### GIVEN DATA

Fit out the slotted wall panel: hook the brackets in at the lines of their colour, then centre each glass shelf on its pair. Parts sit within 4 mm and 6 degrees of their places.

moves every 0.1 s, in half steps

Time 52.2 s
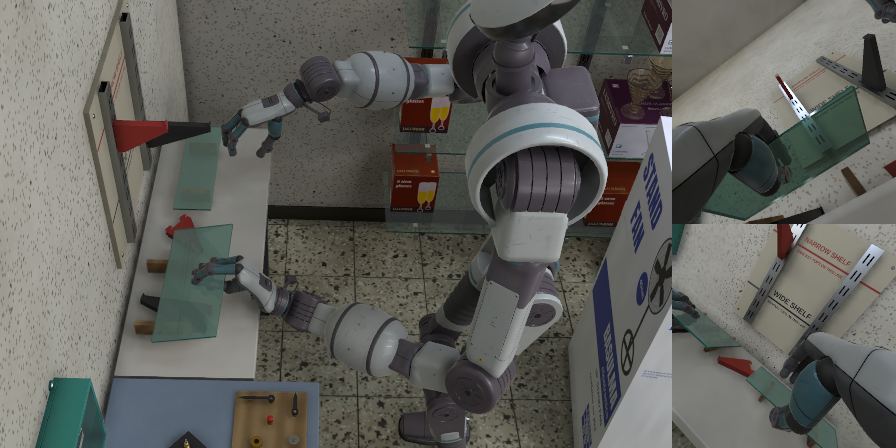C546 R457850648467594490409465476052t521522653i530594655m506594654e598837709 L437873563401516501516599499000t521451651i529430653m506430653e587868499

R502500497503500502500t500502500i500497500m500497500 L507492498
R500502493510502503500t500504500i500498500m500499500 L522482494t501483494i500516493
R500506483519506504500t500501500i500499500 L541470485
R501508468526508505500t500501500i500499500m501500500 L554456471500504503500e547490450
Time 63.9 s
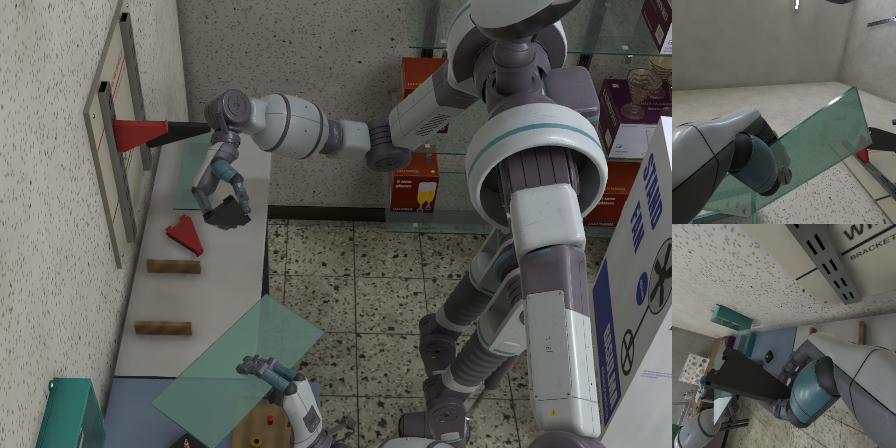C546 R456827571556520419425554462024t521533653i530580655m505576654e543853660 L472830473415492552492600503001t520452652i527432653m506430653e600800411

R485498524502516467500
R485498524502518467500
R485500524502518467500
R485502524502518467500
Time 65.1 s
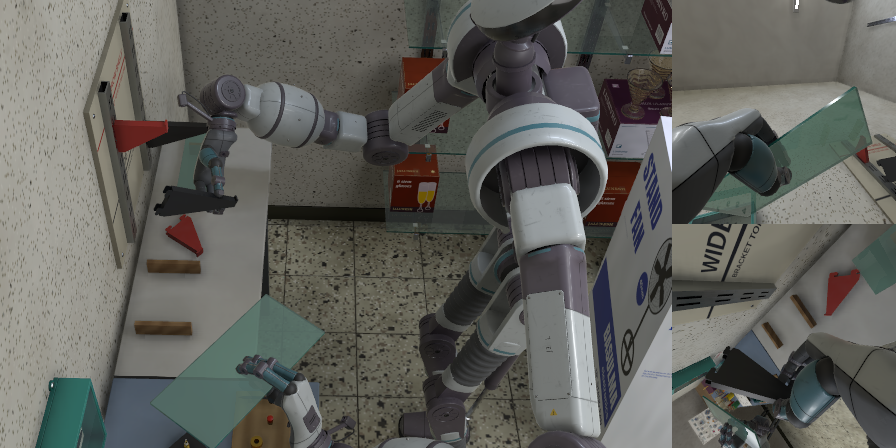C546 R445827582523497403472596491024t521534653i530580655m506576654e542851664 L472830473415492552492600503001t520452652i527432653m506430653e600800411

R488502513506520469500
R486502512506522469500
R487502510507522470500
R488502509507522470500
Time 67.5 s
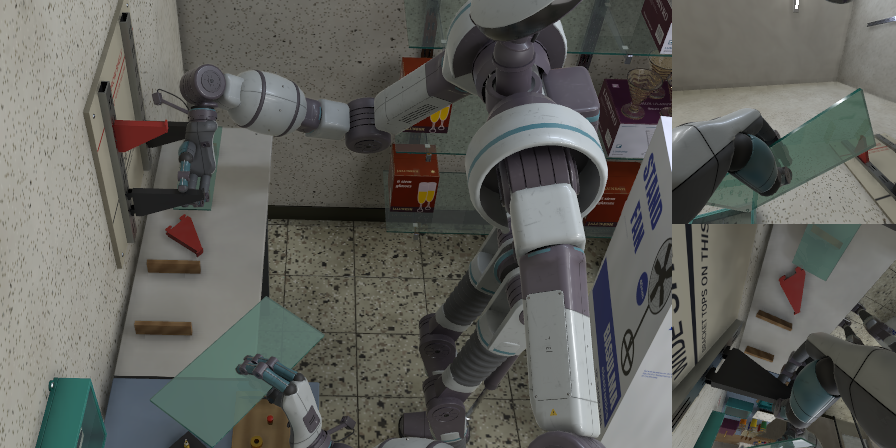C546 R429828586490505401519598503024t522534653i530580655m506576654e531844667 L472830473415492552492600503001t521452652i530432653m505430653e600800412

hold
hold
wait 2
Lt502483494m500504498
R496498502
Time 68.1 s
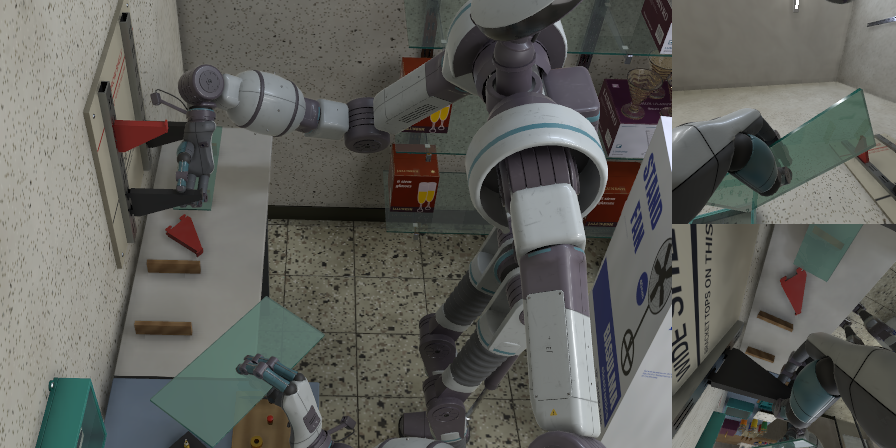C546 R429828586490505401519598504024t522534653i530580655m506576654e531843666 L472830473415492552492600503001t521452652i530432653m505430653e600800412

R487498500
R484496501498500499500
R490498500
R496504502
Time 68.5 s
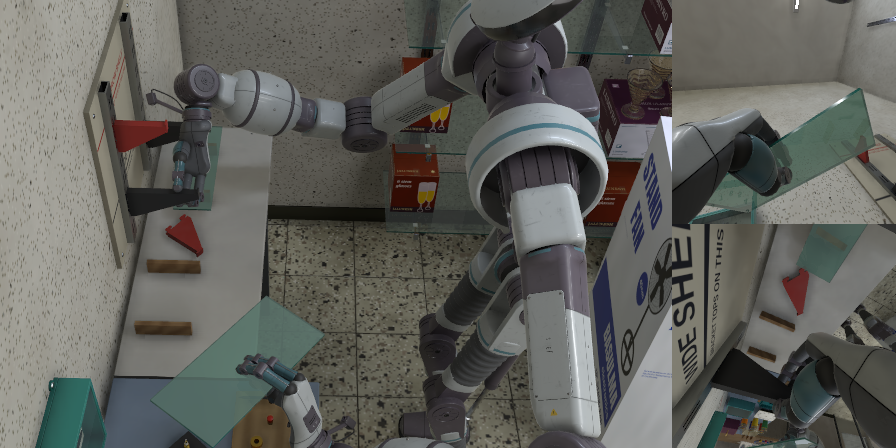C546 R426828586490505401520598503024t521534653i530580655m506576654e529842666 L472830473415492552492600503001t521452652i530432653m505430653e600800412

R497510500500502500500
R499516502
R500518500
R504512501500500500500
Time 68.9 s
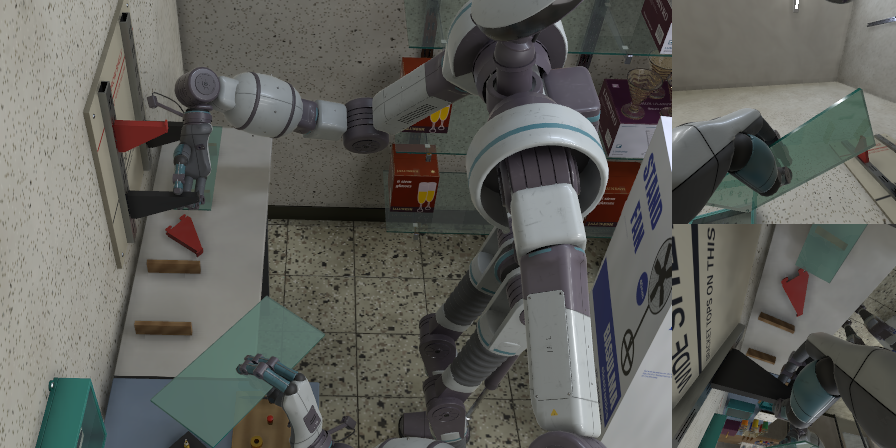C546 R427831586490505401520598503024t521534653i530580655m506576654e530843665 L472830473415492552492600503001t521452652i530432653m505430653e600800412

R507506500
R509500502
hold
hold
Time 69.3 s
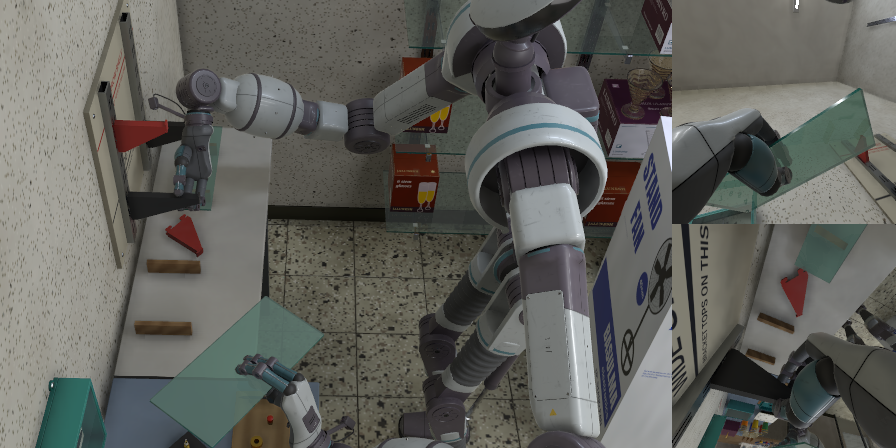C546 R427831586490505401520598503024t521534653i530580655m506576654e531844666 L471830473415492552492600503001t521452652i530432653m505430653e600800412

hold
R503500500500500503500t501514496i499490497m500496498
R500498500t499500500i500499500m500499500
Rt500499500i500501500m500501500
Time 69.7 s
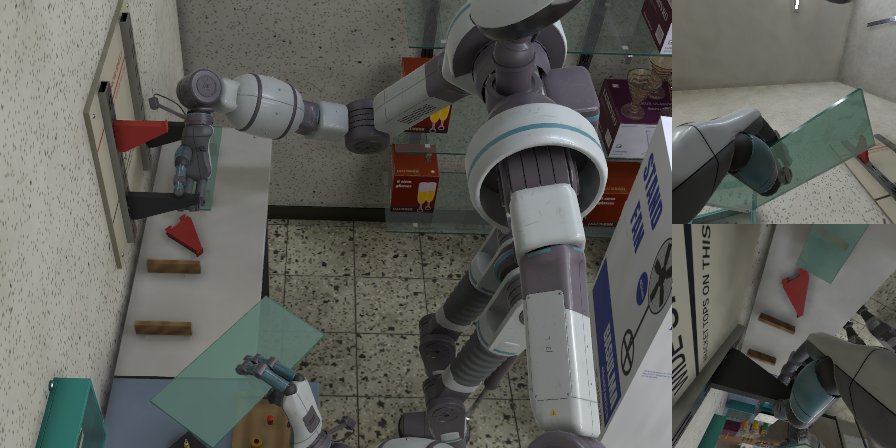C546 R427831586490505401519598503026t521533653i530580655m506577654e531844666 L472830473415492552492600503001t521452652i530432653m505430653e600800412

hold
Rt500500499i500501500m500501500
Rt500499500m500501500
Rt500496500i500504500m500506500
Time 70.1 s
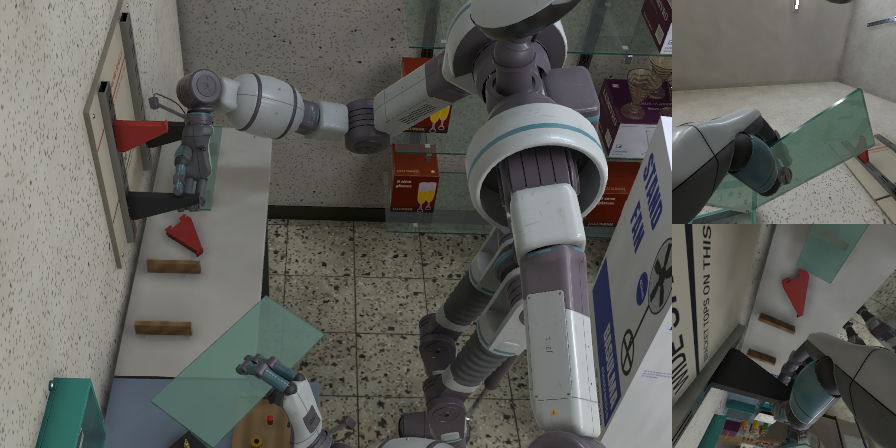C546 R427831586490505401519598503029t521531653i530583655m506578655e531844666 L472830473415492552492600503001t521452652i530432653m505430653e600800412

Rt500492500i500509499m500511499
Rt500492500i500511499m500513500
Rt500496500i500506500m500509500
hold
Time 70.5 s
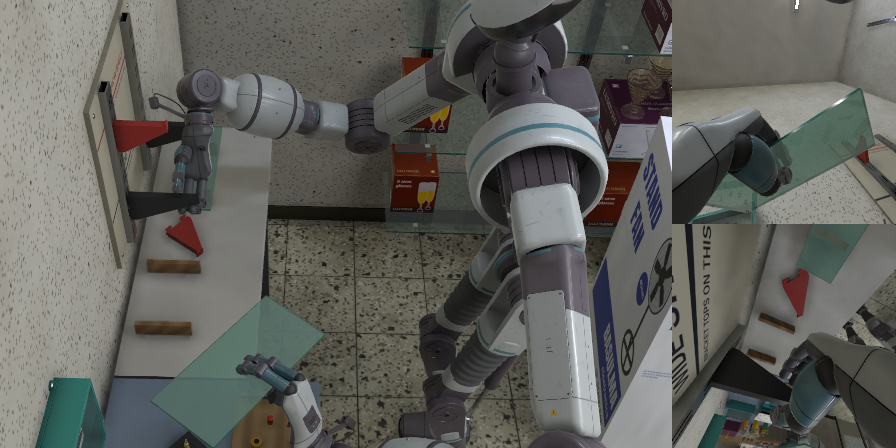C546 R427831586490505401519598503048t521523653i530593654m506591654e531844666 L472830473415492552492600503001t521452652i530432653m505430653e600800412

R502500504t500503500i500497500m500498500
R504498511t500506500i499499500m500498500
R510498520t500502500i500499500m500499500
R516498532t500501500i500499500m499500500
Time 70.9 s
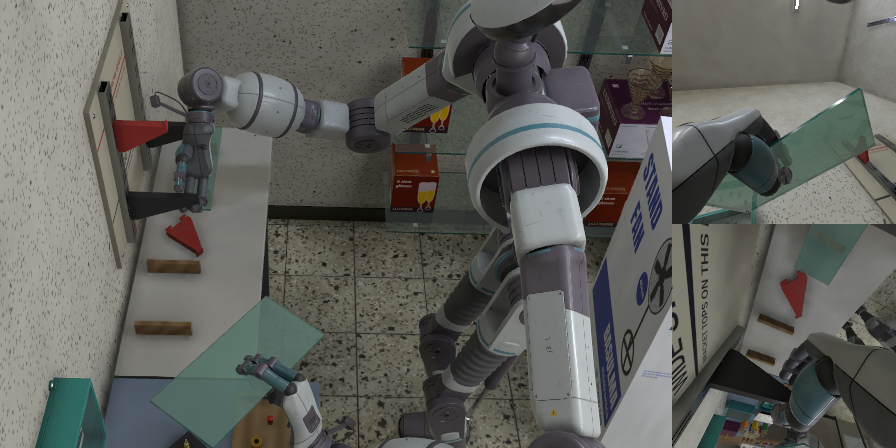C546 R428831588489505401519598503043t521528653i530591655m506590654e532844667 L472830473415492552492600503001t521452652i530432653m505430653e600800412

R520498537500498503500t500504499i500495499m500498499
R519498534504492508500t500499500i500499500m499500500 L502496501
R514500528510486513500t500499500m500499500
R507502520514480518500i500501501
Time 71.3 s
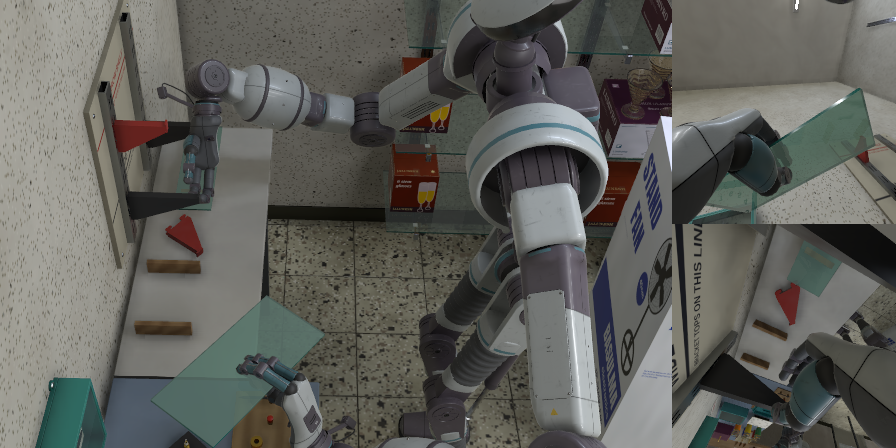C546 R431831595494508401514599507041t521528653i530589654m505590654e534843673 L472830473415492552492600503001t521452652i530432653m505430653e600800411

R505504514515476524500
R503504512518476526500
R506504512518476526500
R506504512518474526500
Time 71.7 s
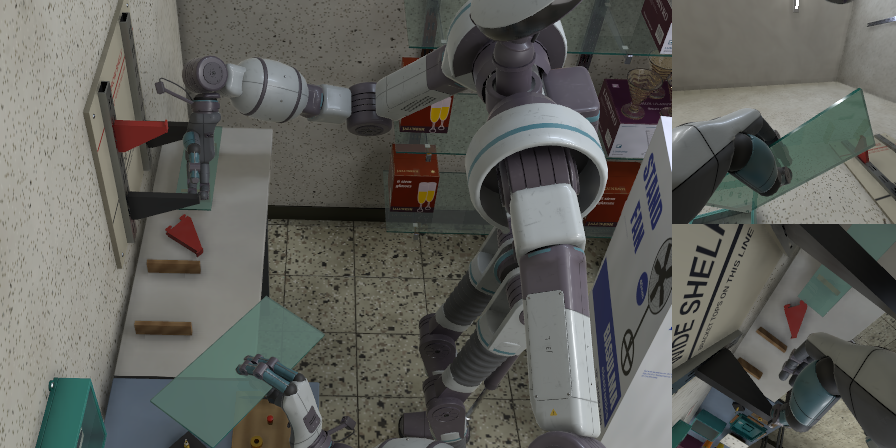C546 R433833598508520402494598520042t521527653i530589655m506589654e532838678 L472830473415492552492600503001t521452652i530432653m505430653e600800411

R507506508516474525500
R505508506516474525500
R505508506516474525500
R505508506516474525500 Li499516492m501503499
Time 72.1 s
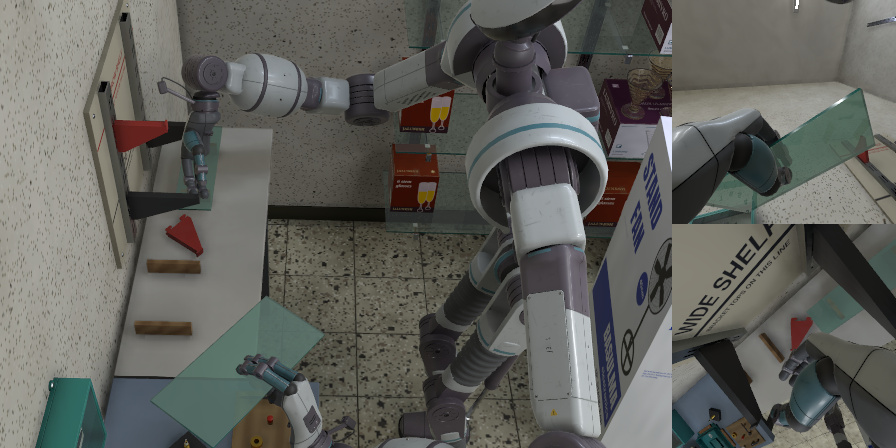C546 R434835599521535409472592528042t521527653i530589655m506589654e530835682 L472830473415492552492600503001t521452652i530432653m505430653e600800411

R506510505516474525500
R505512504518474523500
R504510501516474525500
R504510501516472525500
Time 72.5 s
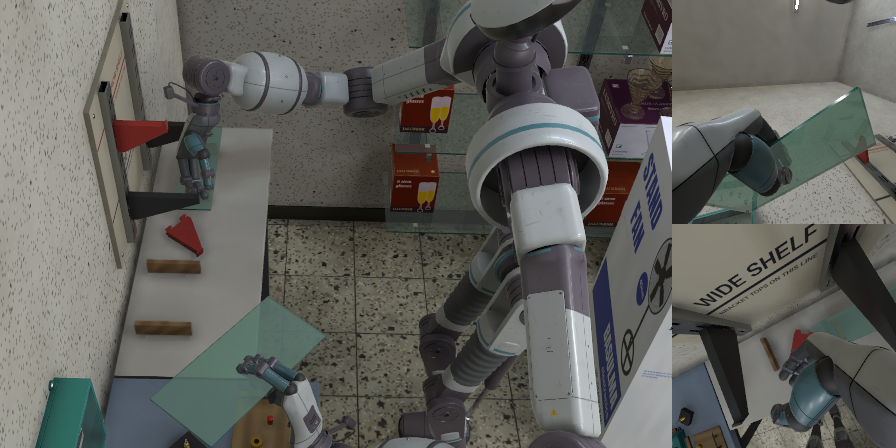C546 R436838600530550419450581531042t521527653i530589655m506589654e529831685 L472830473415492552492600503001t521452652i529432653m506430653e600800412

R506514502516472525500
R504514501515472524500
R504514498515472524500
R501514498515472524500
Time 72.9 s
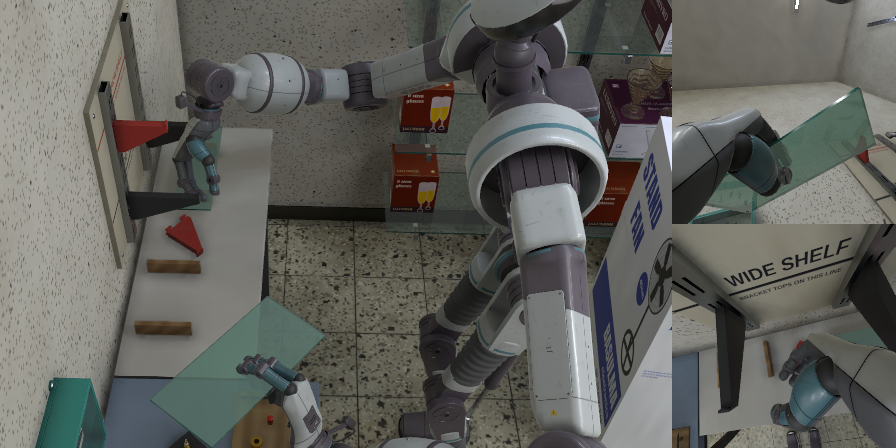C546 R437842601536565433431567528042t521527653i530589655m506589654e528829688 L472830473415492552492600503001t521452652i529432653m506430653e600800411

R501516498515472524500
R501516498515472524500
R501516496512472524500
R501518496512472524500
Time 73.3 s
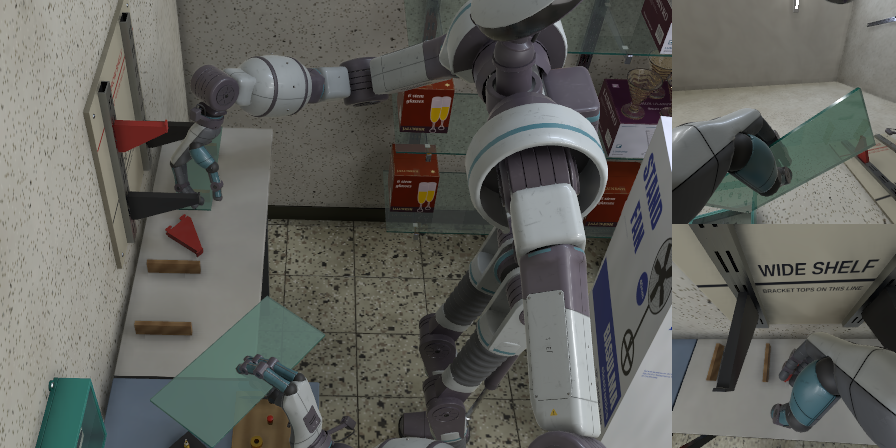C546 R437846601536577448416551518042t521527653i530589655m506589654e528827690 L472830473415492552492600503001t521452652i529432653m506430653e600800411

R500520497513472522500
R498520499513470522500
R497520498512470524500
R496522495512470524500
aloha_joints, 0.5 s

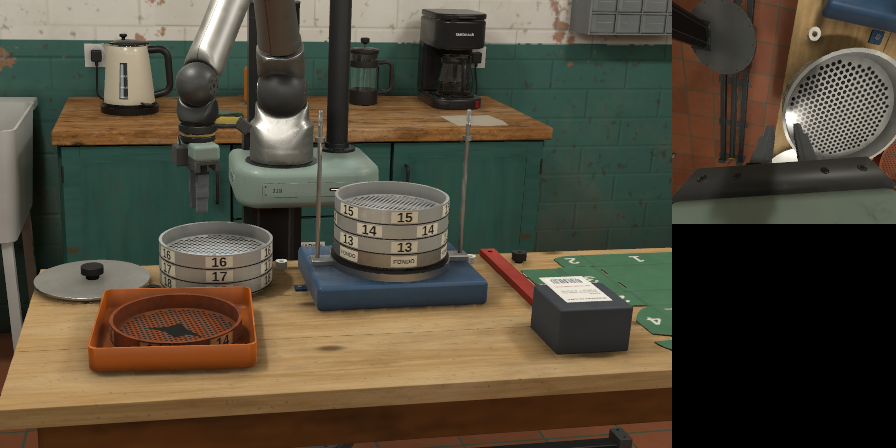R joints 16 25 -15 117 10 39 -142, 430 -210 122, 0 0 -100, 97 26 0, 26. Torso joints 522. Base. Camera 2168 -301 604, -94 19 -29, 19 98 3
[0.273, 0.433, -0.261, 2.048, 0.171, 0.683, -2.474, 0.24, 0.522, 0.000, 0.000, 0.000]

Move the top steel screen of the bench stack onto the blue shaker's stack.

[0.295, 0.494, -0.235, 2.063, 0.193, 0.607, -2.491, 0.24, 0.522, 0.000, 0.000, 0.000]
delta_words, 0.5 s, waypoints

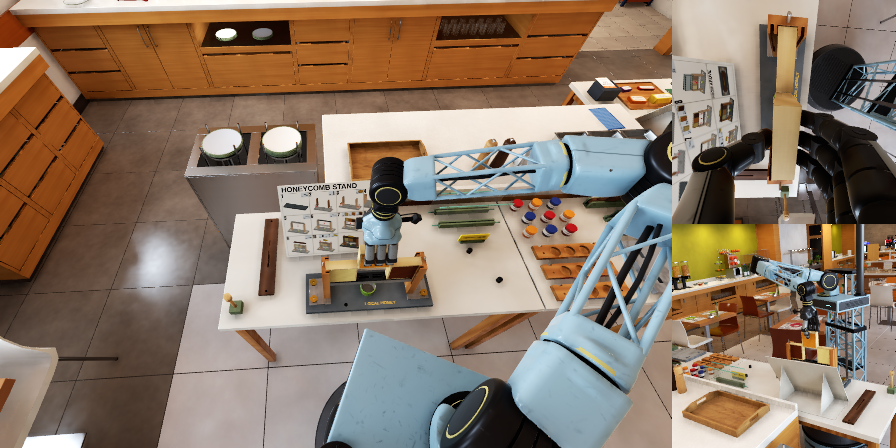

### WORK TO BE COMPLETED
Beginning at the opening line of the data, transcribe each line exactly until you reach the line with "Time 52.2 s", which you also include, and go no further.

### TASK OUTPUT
Fit out the slotted wall panel: hook the brackets in at the lines of their colour, then centre each glass shelf on its pair. Parts sit within 4 mm and 6 degrees of their places.

moves every 0.1 s, in half steps

Time 52.2 s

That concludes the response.